The framework supports conditional path generation based on any discrete, irregular observational history, robustly handling missing data and incomplete sampling without imputation.

6. Practical Applications and Empirical Results

PD-NJ-ODEs have been empirically validated across domains:

Marked and classical point processes: Event intensity estimation, path-dependent Hawkes/self-correcting/seismic processes (Jia et al., 2019).
Chaotic dynamical systems: Learning of double pendulum dynamics from samples, improving long-term prediction via input-skipping and output-feedback mechanisms (Krach et al., 26 Jul 2024).
Non-Markovian, long-memory time series: Fractional Brownian motion, limit order book, and medical time-series forecasting (Krach et al., 2022).
Irregular and incomplete data: Robustness to missingness, noisy measurements, and dependent sampling schedules (Andersson et al., 2023, Crowell et al., 3 Oct 2025).

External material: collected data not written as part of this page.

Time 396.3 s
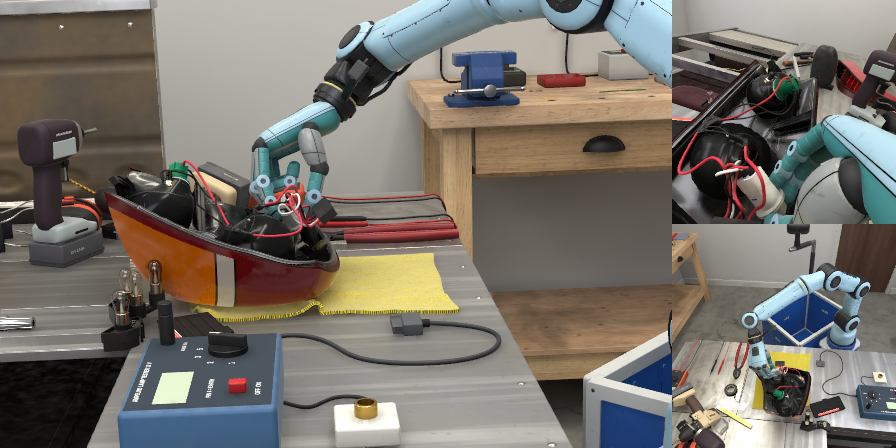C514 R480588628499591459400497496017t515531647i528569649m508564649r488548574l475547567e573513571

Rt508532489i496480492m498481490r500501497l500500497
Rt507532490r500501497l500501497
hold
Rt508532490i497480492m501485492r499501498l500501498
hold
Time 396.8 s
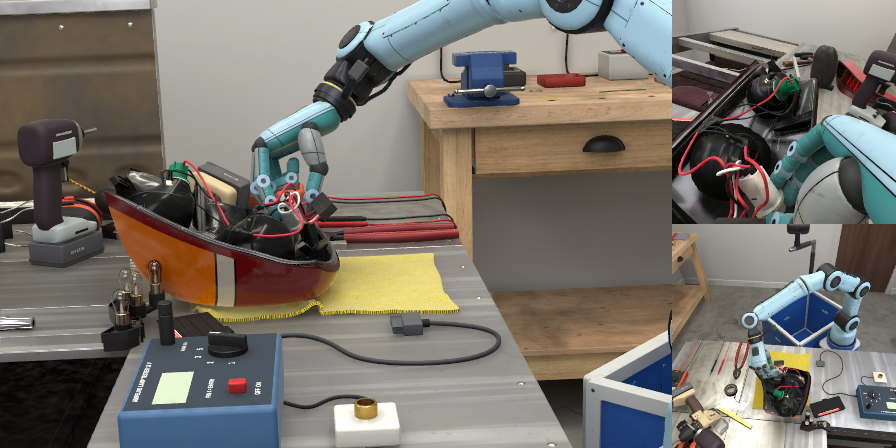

In all cases, PD-NJ-ODEs demonstrated either theoretical or strong empirical advantage over standard NJ-ODEs, ODE-RNN, GRU-ODE-Bayes, and other neural sequence models, particularly when path dependence or event-driven jumps are statistically relevant.

7. Model Components and Summary Table

Component	Function	Neural Parameterization
Latent ODE flow	Continuous-time evolution (path-dependent)	$f_{\theta_1}$ (MLP, signature/summary input)
Jump/Reset module	Discrete update at event/observation times	$\rho_{\theta_2}$ (MLP/Encoder, path/signature input)
Output map	Prediction from latent state	$g_{\theta_3}$ (MLP)
History encoding	Path summary (signature, mask, stats)	$\pi_m(\cdot)$ or equivalent

PD-NJ-ODEs enable principled, universal, and optimal online forecasting, filtering, and generative modeling for hybrid systems exhibiting both continuous flows and discrete, path-dependent jumps—operating effectively even in imperfect, non-Markovian, and irregular observational scenarios, with robust theoretical foundations and empirical efficacy (Krach et al., 2022, Andersson et al., 2023, Krach et al., 26 Jul 2024, Crowell et al., 3 Oct 2025).